Catherine Anne prend la clé des champs

Exclue du TEP, l’artiste crée un théâtre féminin et recueille la parole des petites bourgades.

Gilles Costaz  • 16 janvier 2014 abonné·es

On a retrouvé Catherine Anne ! Elle n’avait pas tout à fait disparu depuis son éviction du Théâtre de l’Est parisien (le TEP, rayé de la carte en juillet 2011 et remplacé par le Tarmac), mais elle s’était diluée dans la marge. On l’avait vue présenter ici et là sa pièce jeune public, Crocus et Fracas, et donner dans le off d’Avignon 2012, au Théâtre des Halles, ses Comédies tragiques. Mais elle s’était échappée des scènes parisiennes. La revoilà en pleine lumière. À Ivry, elle vient de créer un diptyque où elle donne en continuité, ou en soirées séparées, deux nouvelles mises en scène : sa pièce Agnès, sur l’inceste commis par un père qui abuse de sa fille, et l’École des femmes, de Molière. Les deux spectacles, qui se rejoignent sur une thématique commune, ont l’originalité d’être joués uniquement par des actrices. Morgane Arbez, Marie-Armelle Deguy, Évelyne Istria et leurs six partenaires interprètent soit les personnages masculins, soit les personnages féminins dans les deux pièces.

En avril prochain, Joël Pommerat montera la première pièce de Catherine Anne, Une année sans été, qui fit grand bruit à sa création, en 1987. Pour elle, 2014 est-elle l’année de la revanche ? Non, elle n’emploie pas ces mots-là. C’est une femme blessée qui est partie du Théâtre de l’Est parisien, il y a près de trois ans. Le ministre de la Culture d’alors, Frédéric Mitterrand, lui avait montré la sortie en l’assurant de son soutien ! Elle ne lui pardonne rien aujourd’hui : « Il m’a baladée, il s’est payé ma tête et je ne suis pas la seule. Je l’ai entendu parler de son livre [^2]. Comment peut-on appeler l’exercice du ministère de la Culture une “récréation” ? Je l’ai trouvé insultant en tant que femme et artiste. » Comme elle déteste l’exercice du pouvoir, Catherine Anne ne voit pas que des inconvénients dans sa nouvelle liberté : « Le TEP était une grande chance et une grande charge.
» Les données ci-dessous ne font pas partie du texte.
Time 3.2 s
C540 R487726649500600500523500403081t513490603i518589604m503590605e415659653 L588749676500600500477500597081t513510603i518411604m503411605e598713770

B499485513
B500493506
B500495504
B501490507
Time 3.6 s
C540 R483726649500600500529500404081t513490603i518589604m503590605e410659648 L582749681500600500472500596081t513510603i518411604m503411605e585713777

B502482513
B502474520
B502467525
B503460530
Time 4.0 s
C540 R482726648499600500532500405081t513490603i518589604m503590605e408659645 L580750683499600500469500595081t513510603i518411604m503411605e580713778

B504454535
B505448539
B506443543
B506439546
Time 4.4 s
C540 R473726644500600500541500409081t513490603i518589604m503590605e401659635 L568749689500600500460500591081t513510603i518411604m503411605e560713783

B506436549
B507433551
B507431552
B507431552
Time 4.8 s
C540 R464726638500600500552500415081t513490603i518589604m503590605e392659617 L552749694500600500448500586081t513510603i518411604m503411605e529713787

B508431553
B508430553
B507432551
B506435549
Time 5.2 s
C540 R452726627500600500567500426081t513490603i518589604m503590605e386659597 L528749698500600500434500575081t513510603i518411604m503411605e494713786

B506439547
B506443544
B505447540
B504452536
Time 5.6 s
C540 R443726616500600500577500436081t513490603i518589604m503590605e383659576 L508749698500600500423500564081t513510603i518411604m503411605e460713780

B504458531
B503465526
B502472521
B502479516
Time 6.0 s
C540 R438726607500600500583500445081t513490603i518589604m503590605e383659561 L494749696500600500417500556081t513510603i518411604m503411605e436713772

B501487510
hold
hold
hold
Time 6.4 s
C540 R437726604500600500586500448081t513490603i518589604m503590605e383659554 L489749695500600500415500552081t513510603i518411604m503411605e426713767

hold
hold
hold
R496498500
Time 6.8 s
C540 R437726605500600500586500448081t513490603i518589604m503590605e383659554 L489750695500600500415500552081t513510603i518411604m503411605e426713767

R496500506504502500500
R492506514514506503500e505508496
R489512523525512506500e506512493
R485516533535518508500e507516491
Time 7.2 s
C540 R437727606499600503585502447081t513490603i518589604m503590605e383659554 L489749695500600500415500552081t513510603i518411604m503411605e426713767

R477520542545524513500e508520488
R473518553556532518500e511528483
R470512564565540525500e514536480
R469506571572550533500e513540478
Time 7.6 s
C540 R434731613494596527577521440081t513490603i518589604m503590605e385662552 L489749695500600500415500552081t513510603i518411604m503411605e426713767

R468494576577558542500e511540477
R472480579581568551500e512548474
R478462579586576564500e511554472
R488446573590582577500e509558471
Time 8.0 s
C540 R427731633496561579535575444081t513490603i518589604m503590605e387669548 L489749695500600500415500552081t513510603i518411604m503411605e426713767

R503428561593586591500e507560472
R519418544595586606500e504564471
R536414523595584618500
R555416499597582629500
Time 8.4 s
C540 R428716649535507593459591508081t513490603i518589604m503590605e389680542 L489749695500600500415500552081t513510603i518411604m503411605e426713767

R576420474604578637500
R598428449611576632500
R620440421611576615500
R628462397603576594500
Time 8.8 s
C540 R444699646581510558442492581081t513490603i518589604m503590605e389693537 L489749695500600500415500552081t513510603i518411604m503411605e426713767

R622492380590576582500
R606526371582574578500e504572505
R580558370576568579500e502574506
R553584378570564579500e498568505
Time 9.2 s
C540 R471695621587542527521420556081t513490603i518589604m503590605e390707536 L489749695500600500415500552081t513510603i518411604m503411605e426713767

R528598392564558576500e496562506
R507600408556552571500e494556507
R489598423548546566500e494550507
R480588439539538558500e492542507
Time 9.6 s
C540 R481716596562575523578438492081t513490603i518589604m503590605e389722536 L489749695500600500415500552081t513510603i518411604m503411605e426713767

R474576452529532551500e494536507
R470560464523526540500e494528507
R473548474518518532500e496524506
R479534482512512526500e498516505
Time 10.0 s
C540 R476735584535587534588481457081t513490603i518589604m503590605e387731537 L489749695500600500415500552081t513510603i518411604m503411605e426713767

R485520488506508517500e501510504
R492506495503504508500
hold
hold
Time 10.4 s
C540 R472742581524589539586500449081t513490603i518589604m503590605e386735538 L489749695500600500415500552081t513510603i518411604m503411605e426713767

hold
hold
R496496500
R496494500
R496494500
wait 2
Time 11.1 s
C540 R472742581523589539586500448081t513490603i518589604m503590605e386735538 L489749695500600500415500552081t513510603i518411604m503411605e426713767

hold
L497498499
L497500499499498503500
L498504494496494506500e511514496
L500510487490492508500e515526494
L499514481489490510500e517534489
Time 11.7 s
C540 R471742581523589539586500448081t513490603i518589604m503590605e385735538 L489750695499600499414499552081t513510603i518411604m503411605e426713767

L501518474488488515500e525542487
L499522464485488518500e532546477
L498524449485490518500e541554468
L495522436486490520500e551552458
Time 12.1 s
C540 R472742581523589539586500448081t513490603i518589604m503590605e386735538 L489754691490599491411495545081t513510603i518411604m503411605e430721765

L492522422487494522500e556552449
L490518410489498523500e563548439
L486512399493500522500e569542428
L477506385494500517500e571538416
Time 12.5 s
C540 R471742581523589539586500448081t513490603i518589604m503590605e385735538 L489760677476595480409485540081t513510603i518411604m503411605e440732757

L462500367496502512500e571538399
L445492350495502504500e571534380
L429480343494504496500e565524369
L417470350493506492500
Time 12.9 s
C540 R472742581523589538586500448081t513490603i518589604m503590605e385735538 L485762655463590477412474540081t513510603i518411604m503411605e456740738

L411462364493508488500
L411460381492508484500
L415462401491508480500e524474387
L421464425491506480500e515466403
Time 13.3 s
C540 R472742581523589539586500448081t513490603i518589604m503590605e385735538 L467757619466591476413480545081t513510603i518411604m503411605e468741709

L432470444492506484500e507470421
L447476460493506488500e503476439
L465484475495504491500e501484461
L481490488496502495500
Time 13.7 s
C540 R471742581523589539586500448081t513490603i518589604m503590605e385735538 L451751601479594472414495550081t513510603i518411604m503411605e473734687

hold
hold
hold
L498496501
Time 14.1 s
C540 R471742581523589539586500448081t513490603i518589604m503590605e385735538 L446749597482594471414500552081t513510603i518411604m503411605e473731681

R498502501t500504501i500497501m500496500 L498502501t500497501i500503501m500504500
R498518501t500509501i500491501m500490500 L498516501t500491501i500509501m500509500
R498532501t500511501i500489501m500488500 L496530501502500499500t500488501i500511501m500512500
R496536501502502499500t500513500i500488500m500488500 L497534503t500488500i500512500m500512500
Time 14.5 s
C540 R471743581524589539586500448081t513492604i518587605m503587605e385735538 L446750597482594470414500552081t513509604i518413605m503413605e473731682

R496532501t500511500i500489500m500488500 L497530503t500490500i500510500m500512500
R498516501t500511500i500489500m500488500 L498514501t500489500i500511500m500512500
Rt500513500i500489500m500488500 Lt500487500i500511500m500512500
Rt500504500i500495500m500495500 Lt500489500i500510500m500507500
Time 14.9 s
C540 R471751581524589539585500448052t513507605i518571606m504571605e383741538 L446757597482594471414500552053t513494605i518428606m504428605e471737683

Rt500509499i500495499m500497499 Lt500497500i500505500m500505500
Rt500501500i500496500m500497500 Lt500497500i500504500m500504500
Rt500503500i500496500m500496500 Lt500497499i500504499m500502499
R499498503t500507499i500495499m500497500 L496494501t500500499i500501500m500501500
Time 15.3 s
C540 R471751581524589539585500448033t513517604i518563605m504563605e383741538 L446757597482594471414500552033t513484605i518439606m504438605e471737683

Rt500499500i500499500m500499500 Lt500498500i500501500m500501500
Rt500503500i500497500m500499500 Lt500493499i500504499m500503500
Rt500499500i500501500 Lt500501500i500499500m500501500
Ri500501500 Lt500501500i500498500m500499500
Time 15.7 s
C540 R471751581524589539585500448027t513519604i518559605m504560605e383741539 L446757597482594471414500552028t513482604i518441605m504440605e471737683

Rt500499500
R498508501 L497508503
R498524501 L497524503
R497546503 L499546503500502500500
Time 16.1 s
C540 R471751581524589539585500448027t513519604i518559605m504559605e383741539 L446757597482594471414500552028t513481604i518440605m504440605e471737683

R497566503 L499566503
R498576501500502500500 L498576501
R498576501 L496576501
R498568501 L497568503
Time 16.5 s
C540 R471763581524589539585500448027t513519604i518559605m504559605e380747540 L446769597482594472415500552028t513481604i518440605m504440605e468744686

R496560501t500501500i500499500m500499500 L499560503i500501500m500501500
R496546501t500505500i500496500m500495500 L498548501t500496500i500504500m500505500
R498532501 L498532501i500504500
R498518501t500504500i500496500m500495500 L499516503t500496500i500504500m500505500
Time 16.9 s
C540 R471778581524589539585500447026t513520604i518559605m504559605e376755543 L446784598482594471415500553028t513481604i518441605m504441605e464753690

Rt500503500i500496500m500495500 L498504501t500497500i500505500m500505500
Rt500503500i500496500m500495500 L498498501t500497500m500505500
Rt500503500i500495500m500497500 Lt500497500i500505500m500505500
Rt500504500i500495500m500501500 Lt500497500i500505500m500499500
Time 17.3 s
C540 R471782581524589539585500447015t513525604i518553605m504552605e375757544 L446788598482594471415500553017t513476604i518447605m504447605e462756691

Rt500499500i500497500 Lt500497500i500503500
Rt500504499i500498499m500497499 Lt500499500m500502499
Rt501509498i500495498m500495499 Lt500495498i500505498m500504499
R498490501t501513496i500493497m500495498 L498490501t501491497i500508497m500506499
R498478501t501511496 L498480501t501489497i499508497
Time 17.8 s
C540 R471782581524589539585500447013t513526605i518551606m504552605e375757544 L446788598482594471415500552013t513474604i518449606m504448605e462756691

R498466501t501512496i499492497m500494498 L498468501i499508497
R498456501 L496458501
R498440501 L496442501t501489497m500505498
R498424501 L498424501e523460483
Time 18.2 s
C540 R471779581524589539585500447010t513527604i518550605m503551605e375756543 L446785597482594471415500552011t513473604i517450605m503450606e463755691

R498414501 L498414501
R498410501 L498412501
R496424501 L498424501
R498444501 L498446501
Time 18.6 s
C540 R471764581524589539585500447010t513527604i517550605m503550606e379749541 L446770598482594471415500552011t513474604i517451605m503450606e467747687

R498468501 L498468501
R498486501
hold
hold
Quand j’ai tiré la porte, j’ai senti le poids du sac à dos en moins. C’était apeurant et réconfortant. »

Depuis, l’artiste a habité et traversé les villages pour un travail de longue haleine qui s’appelle précisément Loin des villes, loin des théâtres. Elle veut entendre et recueillir ce que disent de la ville les gens des petites bourgades. Elle a commencé à Pelvoux (Hautes-Alpes) puis continué en Seine-et-Marne et en Bretagne. Là où elle est allée, elle a donné un spectacle à partir de ce qu’elle a observé. Plus tard, Catherine Anne écrira la pièce qui s’imposera à elle, une fois maîtrisée la profusion de ces centaines d’impressions. Son diptyque féminin, qui n’a pour le moment que trois dates de tournées, elle en a obtenu patiemment les moyens, rencontrant quelques mains tendues et beaucoup de promesses non tenues. Elle pense que tout est devenu plus difficile. « À présent, c’est Adel Hakim qui m’aide, à Ivry. Autrefois, personne ne voulait d’ Agnès. On ne parlait pas de ça. Christine Angot n’avait pas encore publié l’Inceste. Sans Jean-Claude Fall, à Saint-Denis, la création de ce texte n’aurait pas été possible. » Catherine Anne engage, comme malgré elle, toutes sortes de combats. Comme de protester contre le fait, ahurissant, que « les subventions accordées aux artistes de théâtre femmes sont de 20 % inférieures à celles qu’on donne aux hommes ». Comme dans la société dite civile !

[^2]: La Récréation , Robert Laffont, 2013.